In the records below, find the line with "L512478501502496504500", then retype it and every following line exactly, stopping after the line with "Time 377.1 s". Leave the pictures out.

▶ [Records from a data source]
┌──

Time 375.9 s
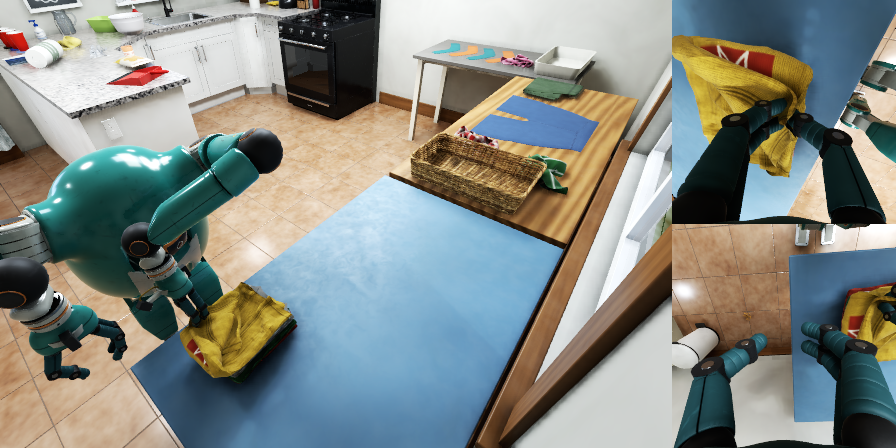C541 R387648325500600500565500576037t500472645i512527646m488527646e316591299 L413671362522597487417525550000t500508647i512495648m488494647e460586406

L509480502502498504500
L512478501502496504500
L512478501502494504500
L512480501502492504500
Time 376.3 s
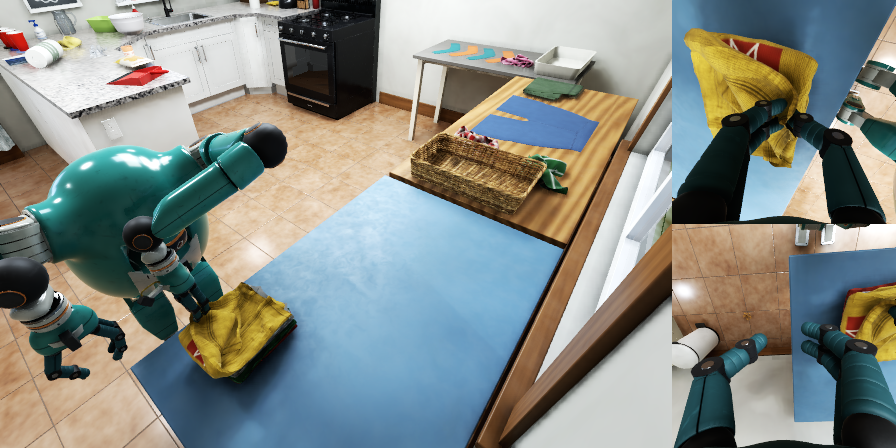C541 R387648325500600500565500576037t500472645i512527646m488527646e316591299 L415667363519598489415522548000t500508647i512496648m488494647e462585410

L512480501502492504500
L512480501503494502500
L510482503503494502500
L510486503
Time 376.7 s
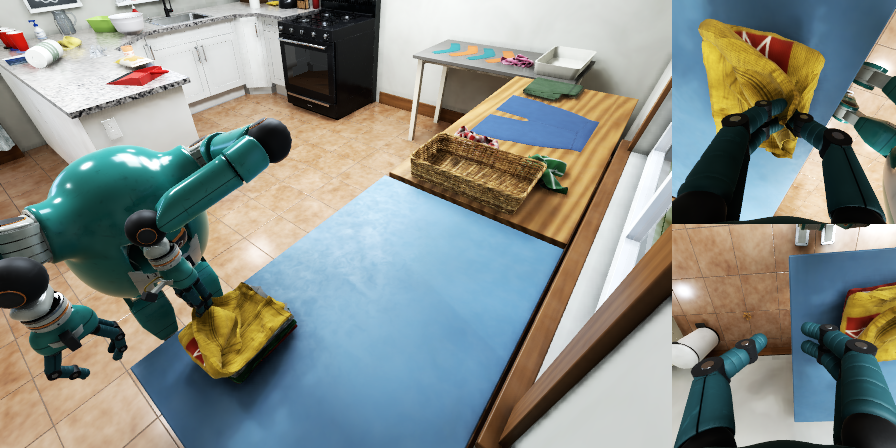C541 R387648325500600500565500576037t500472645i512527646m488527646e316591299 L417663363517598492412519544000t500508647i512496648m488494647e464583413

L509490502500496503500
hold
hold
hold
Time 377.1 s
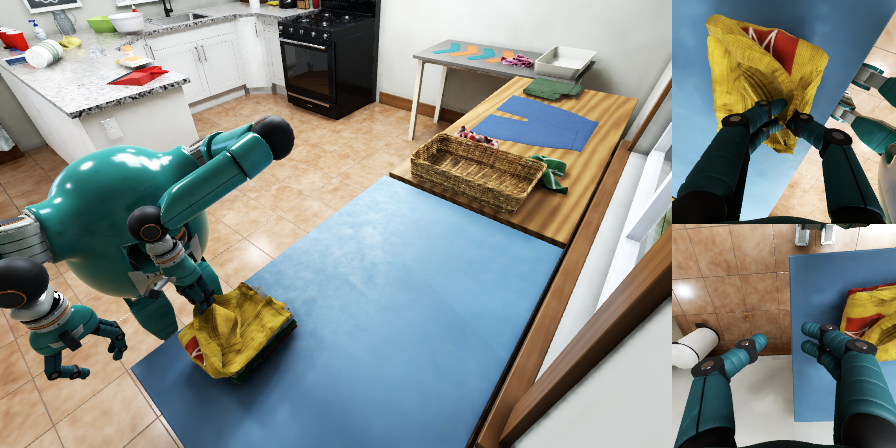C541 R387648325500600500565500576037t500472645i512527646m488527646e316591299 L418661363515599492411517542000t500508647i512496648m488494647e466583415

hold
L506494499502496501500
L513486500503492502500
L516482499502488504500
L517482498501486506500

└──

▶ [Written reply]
L512478501502496504500
L512478501502494504500
L512480501502492504500
Time 376.3 s
C541 R387648325500600500565500576037t500472645i512527646m488527646e316591299 L415667363519598489415522548000t500508647i512496648m488494647e462585410

L512480501502492504500
L512480501503494502500
L510482503503494502500
L510486503
Time 376.7 s
C541 R387648325500600500565500576037t500472645i512527646m488527646e316591299 L417663363517598492412519544000t500508647i512496648m488494647e464583413

L509490502500496503500
hold
hold
hold
Time 377.1 s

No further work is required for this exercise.